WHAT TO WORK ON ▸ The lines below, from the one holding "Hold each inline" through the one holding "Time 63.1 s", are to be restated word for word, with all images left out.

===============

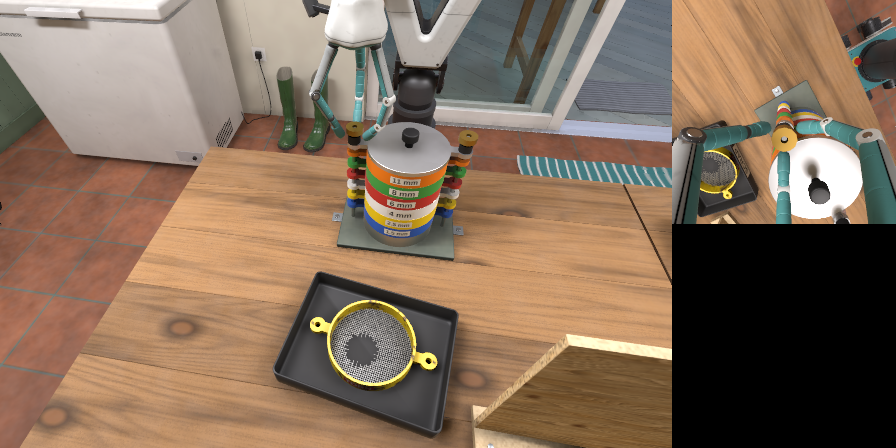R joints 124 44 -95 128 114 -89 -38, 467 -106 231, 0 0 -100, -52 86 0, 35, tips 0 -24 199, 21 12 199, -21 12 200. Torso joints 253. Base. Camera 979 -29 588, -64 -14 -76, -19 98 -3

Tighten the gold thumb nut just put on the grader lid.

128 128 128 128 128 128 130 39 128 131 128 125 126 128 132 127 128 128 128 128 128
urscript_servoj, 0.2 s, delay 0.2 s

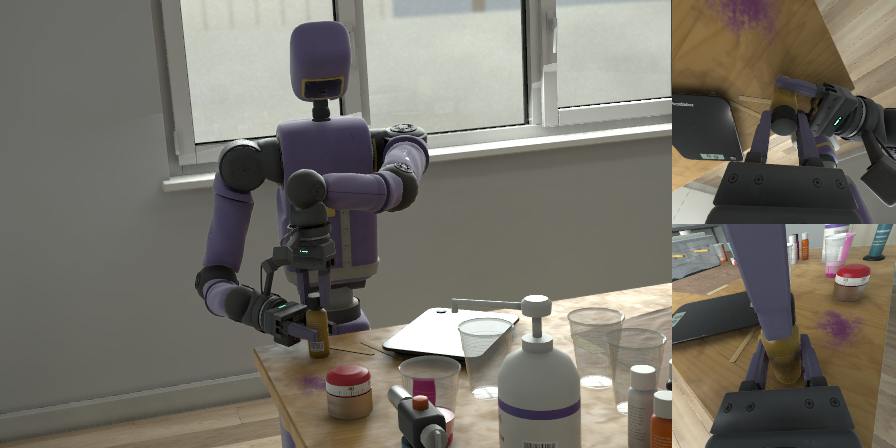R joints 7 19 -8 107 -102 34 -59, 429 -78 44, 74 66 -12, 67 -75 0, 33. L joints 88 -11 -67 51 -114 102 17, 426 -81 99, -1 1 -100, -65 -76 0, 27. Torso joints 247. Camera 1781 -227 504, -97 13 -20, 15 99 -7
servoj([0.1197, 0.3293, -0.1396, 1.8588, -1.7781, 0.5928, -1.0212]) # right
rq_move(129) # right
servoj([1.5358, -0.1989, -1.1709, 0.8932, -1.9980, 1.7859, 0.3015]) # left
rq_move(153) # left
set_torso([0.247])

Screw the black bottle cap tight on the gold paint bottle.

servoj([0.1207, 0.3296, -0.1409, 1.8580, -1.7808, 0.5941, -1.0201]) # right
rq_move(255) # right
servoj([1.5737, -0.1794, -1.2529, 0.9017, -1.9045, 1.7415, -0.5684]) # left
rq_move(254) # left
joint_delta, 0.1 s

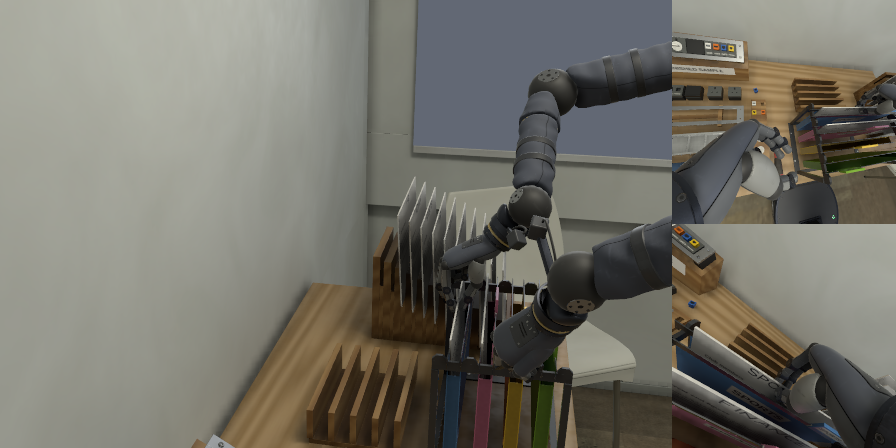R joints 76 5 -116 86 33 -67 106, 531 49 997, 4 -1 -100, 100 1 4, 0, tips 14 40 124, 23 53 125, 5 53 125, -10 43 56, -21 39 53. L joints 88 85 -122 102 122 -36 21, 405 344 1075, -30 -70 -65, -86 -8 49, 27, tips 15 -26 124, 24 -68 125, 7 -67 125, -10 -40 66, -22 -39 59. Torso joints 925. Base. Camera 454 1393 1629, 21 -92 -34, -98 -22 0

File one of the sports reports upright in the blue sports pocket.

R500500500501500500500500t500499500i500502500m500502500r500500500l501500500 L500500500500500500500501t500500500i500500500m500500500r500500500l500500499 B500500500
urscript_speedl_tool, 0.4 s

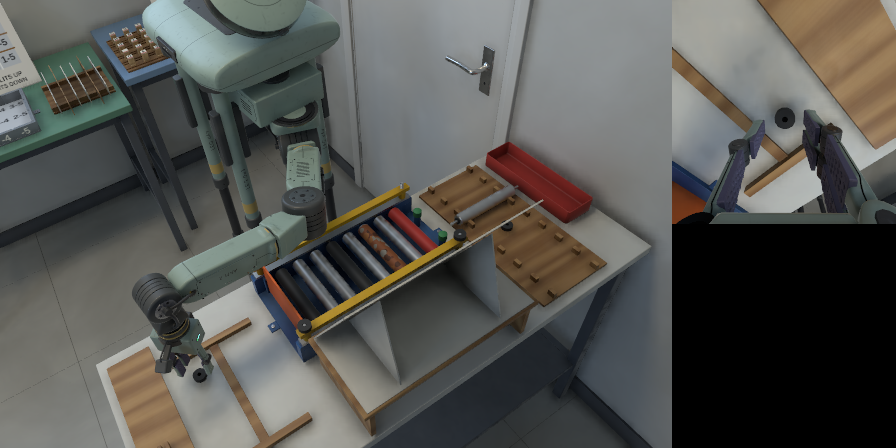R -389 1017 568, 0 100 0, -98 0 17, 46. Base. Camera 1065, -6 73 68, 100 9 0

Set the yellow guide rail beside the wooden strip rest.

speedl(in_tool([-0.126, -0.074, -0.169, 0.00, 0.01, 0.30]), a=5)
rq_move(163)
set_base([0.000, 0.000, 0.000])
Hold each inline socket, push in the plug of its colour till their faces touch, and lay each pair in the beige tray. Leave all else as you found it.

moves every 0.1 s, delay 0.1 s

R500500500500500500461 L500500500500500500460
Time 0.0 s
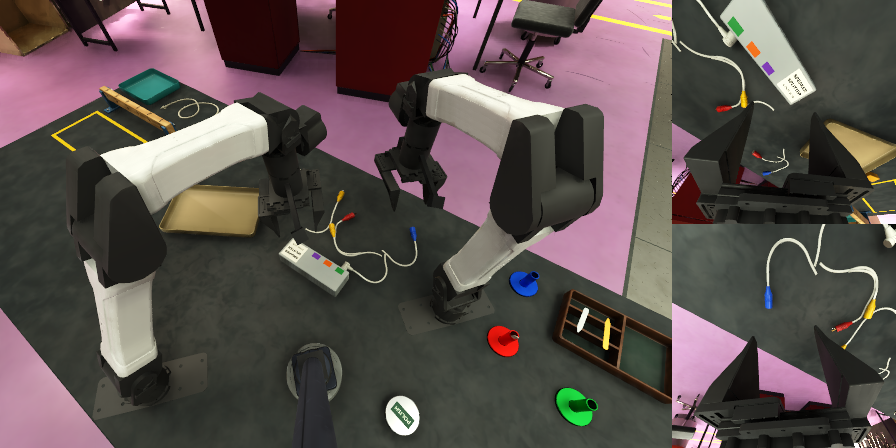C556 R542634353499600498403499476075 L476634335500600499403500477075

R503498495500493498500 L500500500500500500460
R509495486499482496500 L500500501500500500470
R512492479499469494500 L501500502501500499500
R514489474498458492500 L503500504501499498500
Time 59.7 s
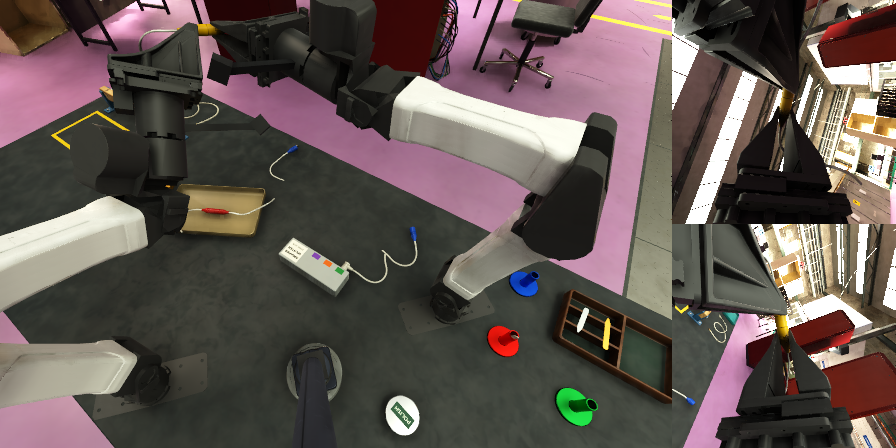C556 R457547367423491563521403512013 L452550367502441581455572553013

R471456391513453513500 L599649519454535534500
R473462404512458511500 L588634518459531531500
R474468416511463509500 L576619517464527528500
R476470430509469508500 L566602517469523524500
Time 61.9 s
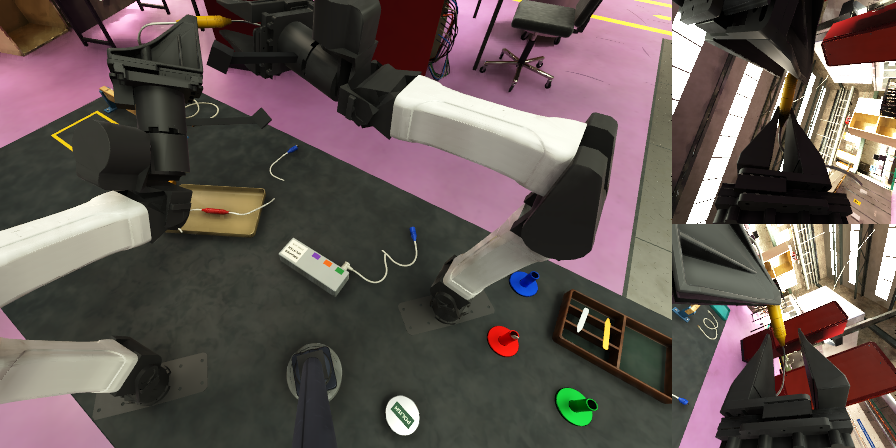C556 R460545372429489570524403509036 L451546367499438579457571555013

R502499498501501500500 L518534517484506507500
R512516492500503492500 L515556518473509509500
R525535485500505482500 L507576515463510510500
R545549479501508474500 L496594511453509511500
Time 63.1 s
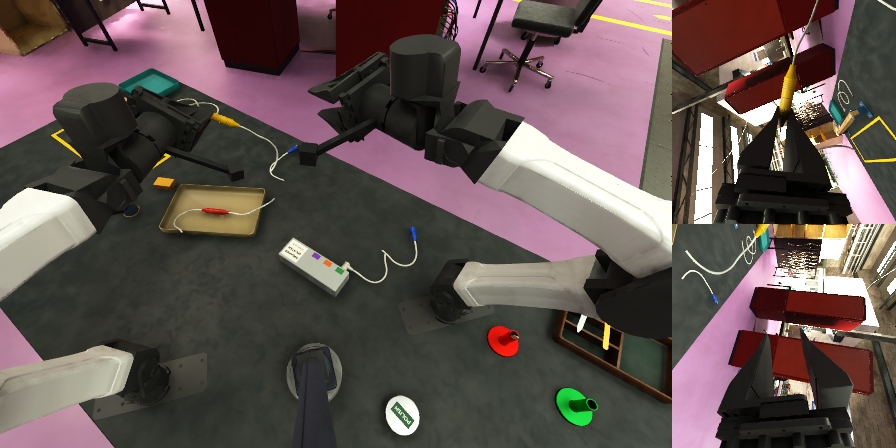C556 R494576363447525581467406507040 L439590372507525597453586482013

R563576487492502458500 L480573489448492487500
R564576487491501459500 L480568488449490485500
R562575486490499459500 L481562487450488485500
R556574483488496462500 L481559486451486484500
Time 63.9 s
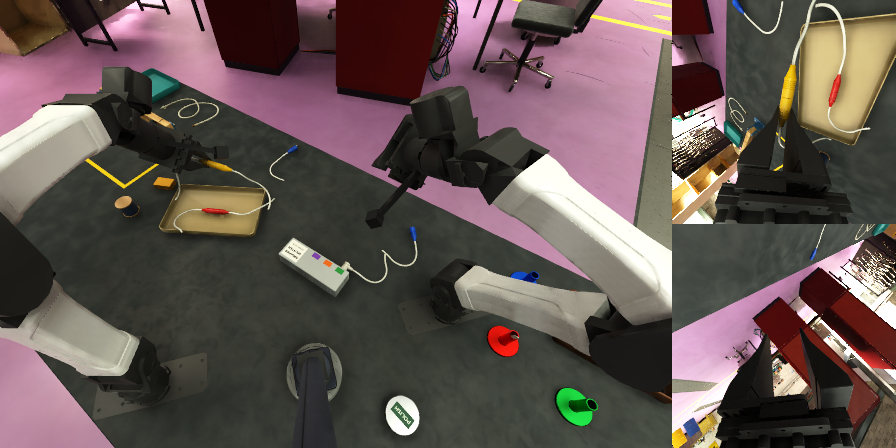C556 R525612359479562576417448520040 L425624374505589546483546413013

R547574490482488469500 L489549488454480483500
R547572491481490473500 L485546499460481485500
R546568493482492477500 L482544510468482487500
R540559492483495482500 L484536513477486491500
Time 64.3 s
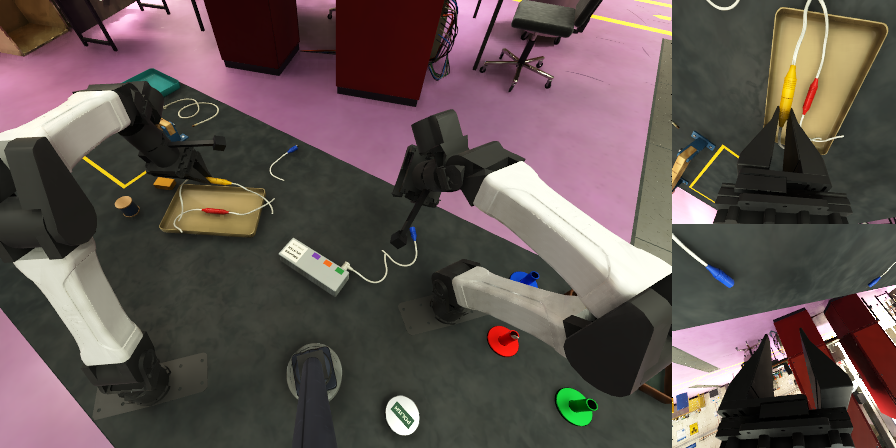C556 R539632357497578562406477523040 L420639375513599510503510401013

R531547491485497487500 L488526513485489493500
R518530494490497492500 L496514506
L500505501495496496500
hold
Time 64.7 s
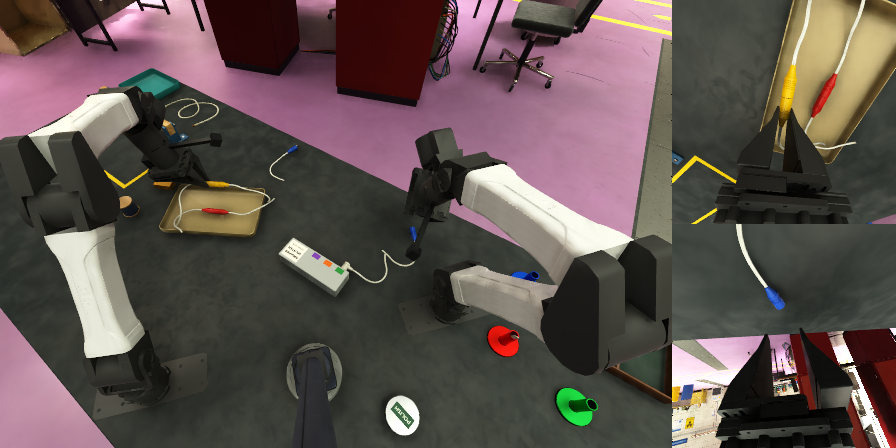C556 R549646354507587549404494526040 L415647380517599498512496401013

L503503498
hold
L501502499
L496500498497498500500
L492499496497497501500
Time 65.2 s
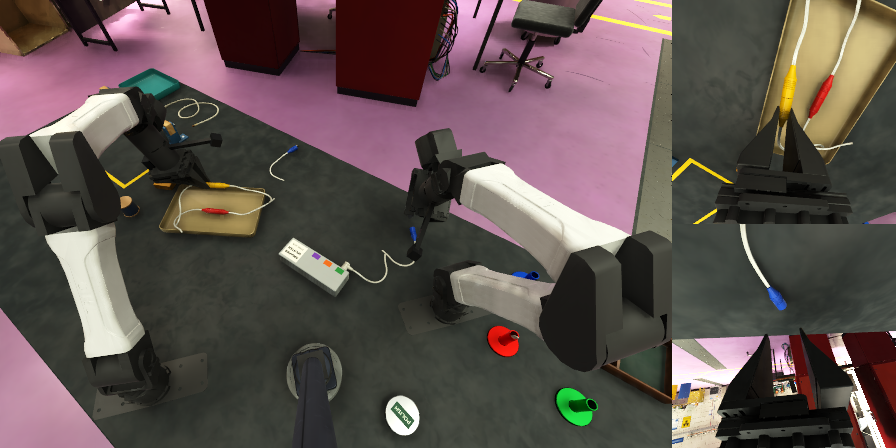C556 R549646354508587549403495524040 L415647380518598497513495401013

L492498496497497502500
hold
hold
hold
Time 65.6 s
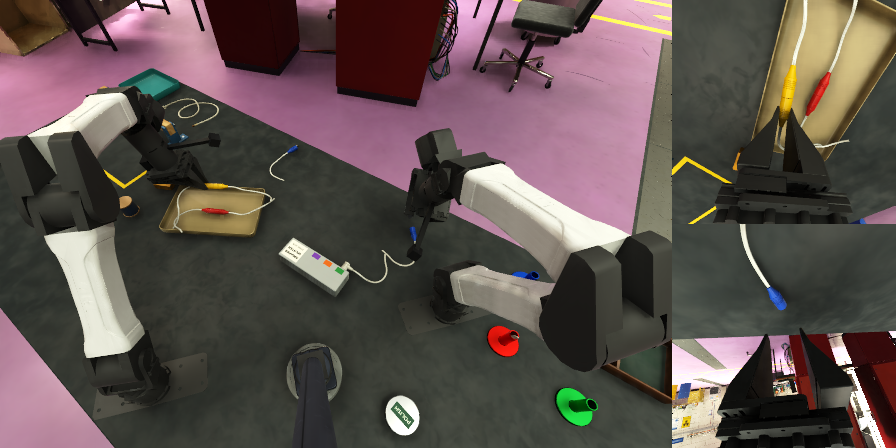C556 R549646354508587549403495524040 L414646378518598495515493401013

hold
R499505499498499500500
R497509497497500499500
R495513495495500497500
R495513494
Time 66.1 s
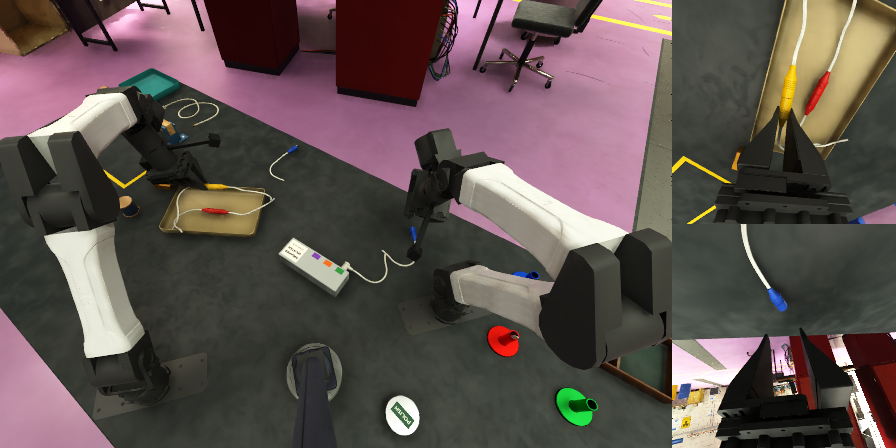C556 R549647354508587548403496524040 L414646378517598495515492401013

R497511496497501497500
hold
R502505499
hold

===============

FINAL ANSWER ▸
Hold each inline socket, push in the plug of its colour till their faces touch, and lay each pair in the beige tray. Leave all else as you found it.

moves every 0.1 s, delay 0.1 s

R500500500500500500461 L500500500500500500460
Time 0.0 s
C556 R542634353499600498403499476075 L476634335500600499403500477075

R503498495500493498500 L500500500500500500460
R509495486499482496500 L500500501500500500470
R512492479499469494500 L501500502501500499500
R514489474498458492500 L503500504501499498500
Time 59.7 s
C556 R457547367423491563521403512013 L452550367502441581455572553013

R471456391513453513500 L599649519454535534500
R473462404512458511500 L588634518459531531500
R474468416511463509500 L576619517464527528500
R476470430509469508500 L566602517469523524500
Time 61.9 s
C556 R460545372429489570524403509036 L451546367499438579457571555013

R502499498501501500500 L518534517484506507500
R512516492500503492500 L515556518473509509500
R525535485500505482500 L507576515463510510500
R545549479501508474500 L496594511453509511500
Time 63.1 s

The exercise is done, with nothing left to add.